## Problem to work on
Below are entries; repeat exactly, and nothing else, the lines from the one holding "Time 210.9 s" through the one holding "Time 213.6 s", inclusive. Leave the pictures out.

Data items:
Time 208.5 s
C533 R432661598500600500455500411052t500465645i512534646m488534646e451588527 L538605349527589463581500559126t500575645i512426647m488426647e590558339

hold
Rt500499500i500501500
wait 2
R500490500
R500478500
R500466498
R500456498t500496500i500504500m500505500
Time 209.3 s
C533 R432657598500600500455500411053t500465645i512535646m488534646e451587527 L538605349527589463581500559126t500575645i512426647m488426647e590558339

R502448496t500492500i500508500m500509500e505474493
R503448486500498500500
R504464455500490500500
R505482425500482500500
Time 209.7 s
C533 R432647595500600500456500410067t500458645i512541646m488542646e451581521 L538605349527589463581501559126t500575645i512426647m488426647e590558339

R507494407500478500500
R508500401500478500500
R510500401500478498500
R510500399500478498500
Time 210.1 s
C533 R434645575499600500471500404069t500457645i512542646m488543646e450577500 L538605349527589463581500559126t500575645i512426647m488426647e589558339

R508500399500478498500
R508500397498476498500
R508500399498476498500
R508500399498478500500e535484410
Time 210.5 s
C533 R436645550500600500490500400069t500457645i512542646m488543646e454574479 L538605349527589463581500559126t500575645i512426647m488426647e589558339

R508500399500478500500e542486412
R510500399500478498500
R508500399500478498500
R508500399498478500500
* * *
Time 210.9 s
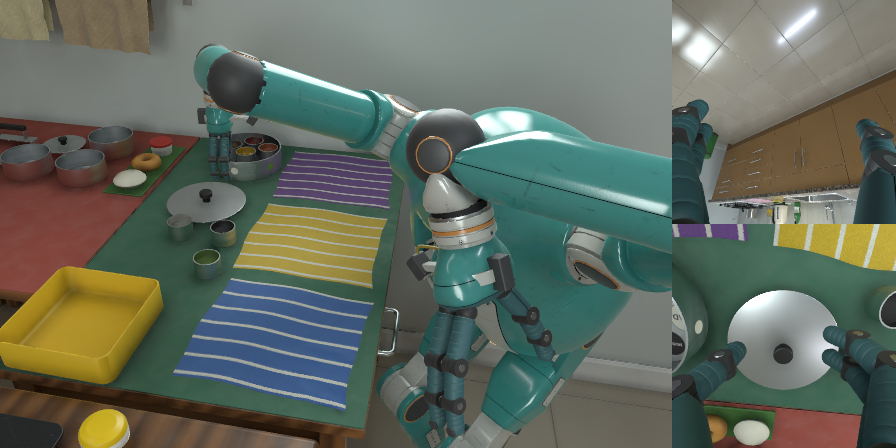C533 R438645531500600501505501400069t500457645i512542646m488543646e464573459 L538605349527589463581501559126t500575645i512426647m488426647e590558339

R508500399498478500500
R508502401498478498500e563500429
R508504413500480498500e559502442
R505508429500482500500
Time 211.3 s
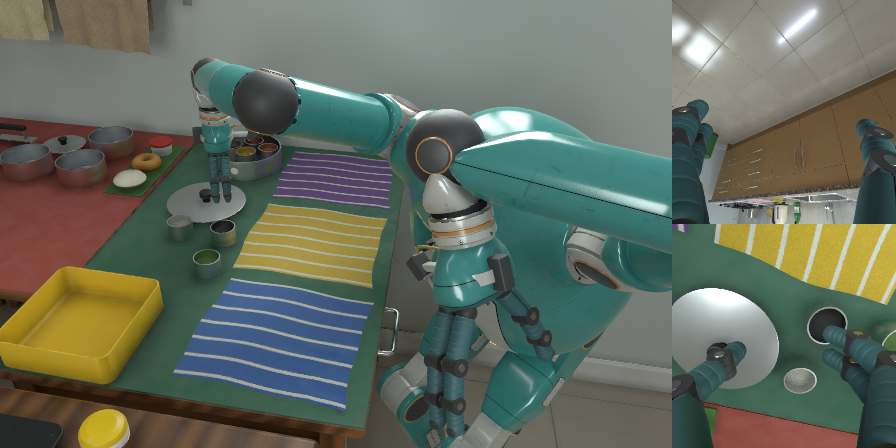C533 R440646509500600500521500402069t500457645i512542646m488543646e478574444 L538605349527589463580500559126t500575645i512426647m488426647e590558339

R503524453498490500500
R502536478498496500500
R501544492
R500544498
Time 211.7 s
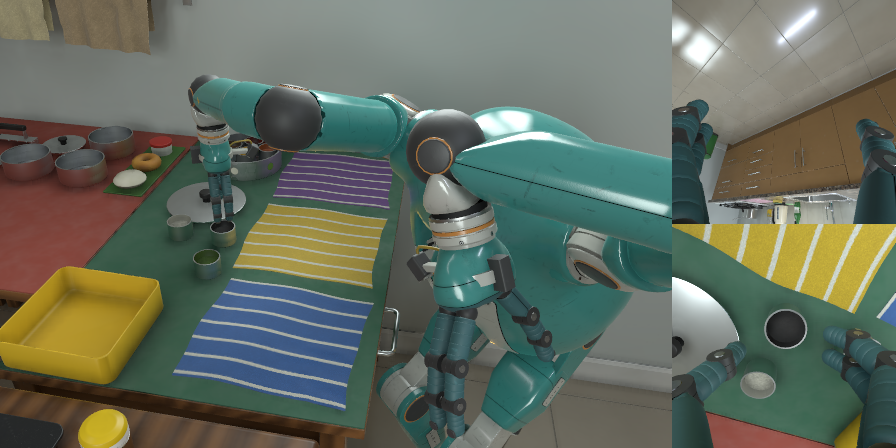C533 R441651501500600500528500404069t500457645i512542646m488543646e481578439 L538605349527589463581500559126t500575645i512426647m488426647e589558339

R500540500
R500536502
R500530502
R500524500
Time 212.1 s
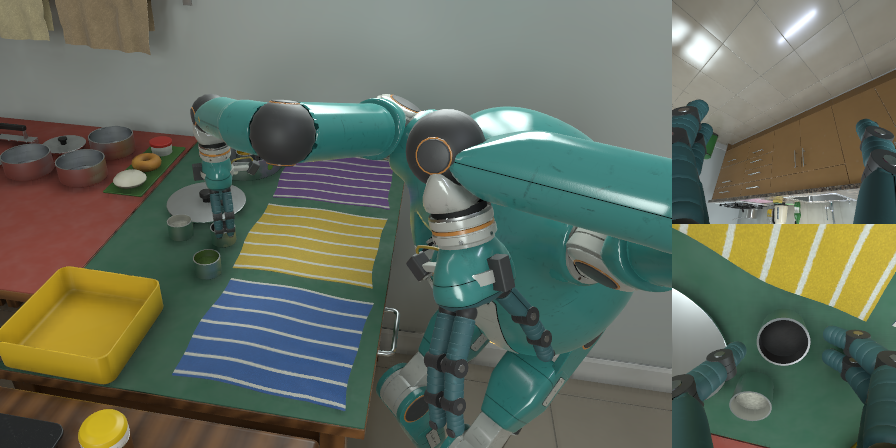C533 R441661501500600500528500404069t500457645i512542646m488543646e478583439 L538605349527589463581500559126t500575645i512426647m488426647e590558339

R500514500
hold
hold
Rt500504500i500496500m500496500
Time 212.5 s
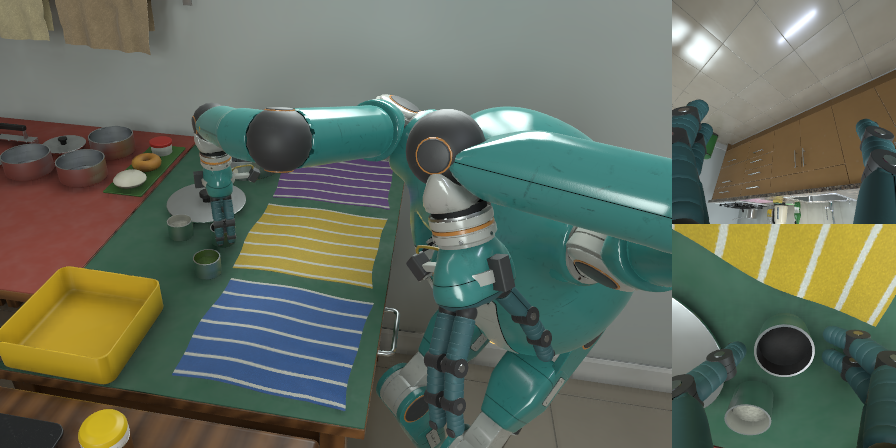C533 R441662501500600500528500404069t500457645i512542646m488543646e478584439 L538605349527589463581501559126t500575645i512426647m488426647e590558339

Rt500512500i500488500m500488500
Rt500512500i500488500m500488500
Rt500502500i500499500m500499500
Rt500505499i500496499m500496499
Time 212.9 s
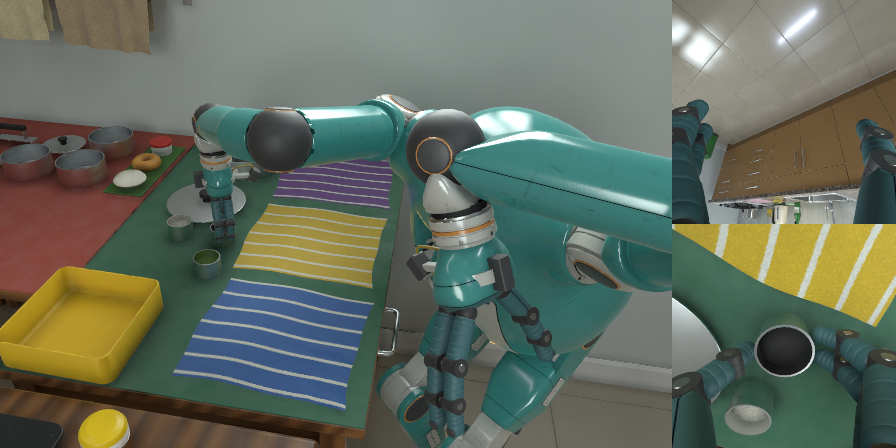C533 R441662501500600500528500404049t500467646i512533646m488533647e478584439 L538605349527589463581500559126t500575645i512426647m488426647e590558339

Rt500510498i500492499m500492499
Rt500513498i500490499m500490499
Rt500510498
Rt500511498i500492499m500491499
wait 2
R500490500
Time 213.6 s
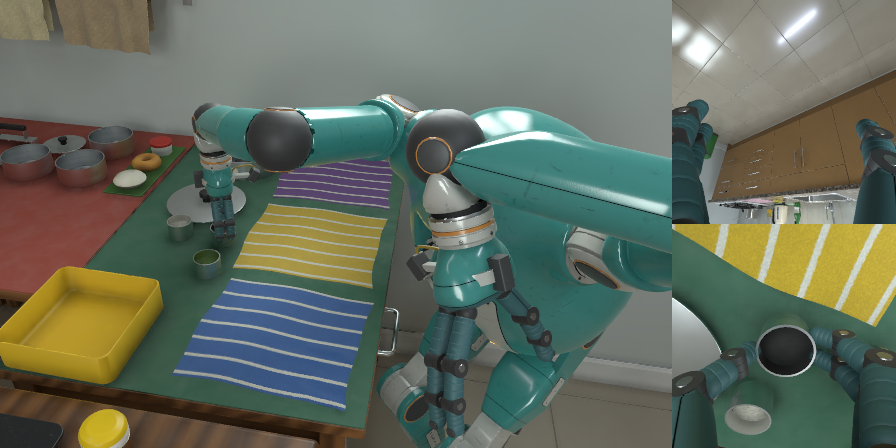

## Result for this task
Time 210.9 s
C533 R438645531500600501505501400069t500457645i512542646m488543646e464573459 L538605349527589463581501559126t500575645i512426647m488426647e590558339

R508500399498478500500
R508502401498478498500e563500429
R508504413500480498500e559502442
R505508429500482500500
Time 211.3 s
C533 R440646509500600500521500402069t500457645i512542646m488543646e478574444 L538605349527589463580500559126t500575645i512426647m488426647e590558339

R503524453498490500500
R502536478498496500500
R501544492
R500544498
Time 211.7 s
C533 R441651501500600500528500404069t500457645i512542646m488543646e481578439 L538605349527589463581500559126t500575645i512426647m488426647e589558339

R500540500
R500536502
R500530502
R500524500
Time 212.1 s
C533 R441661501500600500528500404069t500457645i512542646m488543646e478583439 L538605349527589463581500559126t500575645i512426647m488426647e590558339

R500514500
hold
hold
Rt500504500i500496500m500496500
Time 212.5 s
C533 R441662501500600500528500404069t500457645i512542646m488543646e478584439 L538605349527589463581501559126t500575645i512426647m488426647e590558339

Rt500512500i500488500m500488500
Rt500512500i500488500m500488500
Rt500502500i500499500m500499500
Rt500505499i500496499m500496499
Time 212.9 s
C533 R441662501500600500528500404049t500467646i512533646m488533647e478584439 L538605349527589463581500559126t500575645i512426647m488426647e590558339

Rt500510498i500492499m500492499
Rt500513498i500490499m500490499
Rt500510498
Rt500511498i500492499m500491499
wait 2
R500490500
Time 213.6 s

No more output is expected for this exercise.